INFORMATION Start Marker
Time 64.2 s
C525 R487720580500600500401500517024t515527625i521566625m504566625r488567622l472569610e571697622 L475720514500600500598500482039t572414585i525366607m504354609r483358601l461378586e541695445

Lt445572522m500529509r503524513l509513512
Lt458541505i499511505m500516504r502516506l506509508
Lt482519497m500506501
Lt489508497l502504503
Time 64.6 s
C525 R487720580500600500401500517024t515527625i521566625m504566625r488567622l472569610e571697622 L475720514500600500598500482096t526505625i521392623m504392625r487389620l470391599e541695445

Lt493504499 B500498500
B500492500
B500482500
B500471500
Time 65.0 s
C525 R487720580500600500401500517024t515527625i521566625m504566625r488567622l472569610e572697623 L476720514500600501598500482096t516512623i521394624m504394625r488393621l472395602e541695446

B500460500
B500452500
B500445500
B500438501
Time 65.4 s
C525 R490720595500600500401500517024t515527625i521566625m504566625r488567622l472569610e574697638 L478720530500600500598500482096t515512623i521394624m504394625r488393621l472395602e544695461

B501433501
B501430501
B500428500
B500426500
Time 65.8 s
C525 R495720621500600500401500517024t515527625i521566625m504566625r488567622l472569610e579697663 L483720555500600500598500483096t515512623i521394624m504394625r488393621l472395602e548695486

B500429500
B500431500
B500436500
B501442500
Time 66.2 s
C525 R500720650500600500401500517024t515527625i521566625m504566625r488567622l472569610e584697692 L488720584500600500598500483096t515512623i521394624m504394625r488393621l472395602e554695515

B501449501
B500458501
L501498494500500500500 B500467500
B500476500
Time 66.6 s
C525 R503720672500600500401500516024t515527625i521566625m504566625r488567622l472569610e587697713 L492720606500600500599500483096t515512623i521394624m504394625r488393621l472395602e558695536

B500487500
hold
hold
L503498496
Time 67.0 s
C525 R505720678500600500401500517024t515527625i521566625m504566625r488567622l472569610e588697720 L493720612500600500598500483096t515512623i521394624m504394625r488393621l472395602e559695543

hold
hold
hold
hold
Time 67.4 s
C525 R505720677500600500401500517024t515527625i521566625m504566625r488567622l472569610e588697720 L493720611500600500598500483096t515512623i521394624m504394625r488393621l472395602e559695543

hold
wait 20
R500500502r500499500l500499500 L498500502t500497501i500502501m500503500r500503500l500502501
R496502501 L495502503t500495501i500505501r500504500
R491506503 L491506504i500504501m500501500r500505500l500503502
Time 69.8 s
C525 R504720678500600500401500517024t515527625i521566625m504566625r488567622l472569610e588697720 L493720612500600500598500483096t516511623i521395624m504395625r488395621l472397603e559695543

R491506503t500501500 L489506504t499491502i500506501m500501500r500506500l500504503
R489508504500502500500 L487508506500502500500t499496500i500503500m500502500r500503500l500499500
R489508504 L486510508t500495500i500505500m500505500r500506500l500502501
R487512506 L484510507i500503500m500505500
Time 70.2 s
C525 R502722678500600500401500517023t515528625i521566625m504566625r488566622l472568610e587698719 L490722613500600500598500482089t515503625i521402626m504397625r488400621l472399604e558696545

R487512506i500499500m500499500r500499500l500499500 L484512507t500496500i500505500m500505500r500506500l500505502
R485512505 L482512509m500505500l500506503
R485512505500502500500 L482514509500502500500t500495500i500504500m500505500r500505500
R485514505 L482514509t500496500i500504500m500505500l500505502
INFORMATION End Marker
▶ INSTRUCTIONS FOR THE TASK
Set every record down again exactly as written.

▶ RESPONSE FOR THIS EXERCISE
Time 64.2 s
C525 R487720580500600500401500517024t515527625i521566625m504566625r488567622l472569610e571697622 L475720514500600500598500482039t572414585i525366607m504354609r483358601l461378586e541695445

Lt445572522m500529509r503524513l509513512
Lt458541505i499511505m500516504r502516506l506509508
Lt482519497m500506501
Lt489508497l502504503
Time 64.6 s
C525 R487720580500600500401500517024t515527625i521566625m504566625r488567622l472569610e571697622 L475720514500600500598500482096t526505625i521392623m504392625r487389620l470391599e541695445

Lt493504499 B500498500
B500492500
B500482500
B500471500
Time 65.0 s
C525 R487720580500600500401500517024t515527625i521566625m504566625r488567622l472569610e572697623 L476720514500600501598500482096t516512623i521394624m504394625r488393621l472395602e541695446

B500460500
B500452500
B500445500
B500438501
Time 65.4 s
C525 R490720595500600500401500517024t515527625i521566625m504566625r488567622l472569610e574697638 L478720530500600500598500482096t515512623i521394624m504394625r488393621l472395602e544695461

B501433501
B501430501
B500428500
B500426500
Time 65.8 s
C525 R495720621500600500401500517024t515527625i521566625m504566625r488567622l472569610e579697663 L483720555500600500598500483096t515512623i521394624m504394625r488393621l472395602e548695486

B500429500
B500431500
B500436500
B501442500
Time 66.2 s
C525 R500720650500600500401500517024t515527625i521566625m504566625r488567622l472569610e584697692 L488720584500600500598500483096t515512623i521394624m504394625r488393621l472395602e554695515

B501449501
B500458501
L501498494500500500500 B500467500
B500476500
Time 66.6 s
C525 R503720672500600500401500516024t515527625i521566625m504566625r488567622l472569610e587697713 L492720606500600500599500483096t515512623i521394624m504394625r488393621l472395602e558695536

B500487500
hold
hold
L503498496
Time 67.0 s
C525 R505720678500600500401500517024t515527625i521566625m504566625r488567622l472569610e588697720 L493720612500600500598500483096t515512623i521394624m504394625r488393621l472395602e559695543

hold
hold
hold
hold
Time 67.4 s
C525 R505720677500600500401500517024t515527625i521566625m504566625r488567622l472569610e588697720 L493720611500600500598500483096t515512623i521394624m504394625r488393621l472395602e559695543

hold
wait 20
R500500502r500499500l500499500 L498500502t500497501i500502501m500503500r500503500l500502501
R496502501 L495502503t500495501i500505501r500504500
R491506503 L491506504i500504501m500501500r500505500l500503502
Time 69.8 s
C525 R504720678500600500401500517024t515527625i521566625m504566625r488567622l472569610e588697720 L493720612500600500598500483096t516511623i521395624m504395625r488395621l472397603e559695543

R491506503t500501500 L489506504t499491502i500506501m500501500r500506500l500504503
R489508504500502500500 L487508506500502500500t499496500i500503500m500502500r500503500l500499500
R489508504 L486510508t500495500i500505500m500505500r500506500l500502501
R487512506 L484510507i500503500m500505500
Time 70.2 s
C525 R502722678500600500401500517023t515528625i521566625m504566625r488566622l472568610e587698719 L490722613500600500598500482089t515503625i521402626m504397625r488400621l472399604e558696545

R487512506i500499500m500499500r500499500l500499500 L484512507t500496500i500505500m500505500r500506500l500505502
R485512505 L482512509m500505500l500506503
R485512505500502500500 L482514509500502500500t500495500i500504500m500505500r500505500
R485514505 L482514509t500496500i500504500m500505500l500505502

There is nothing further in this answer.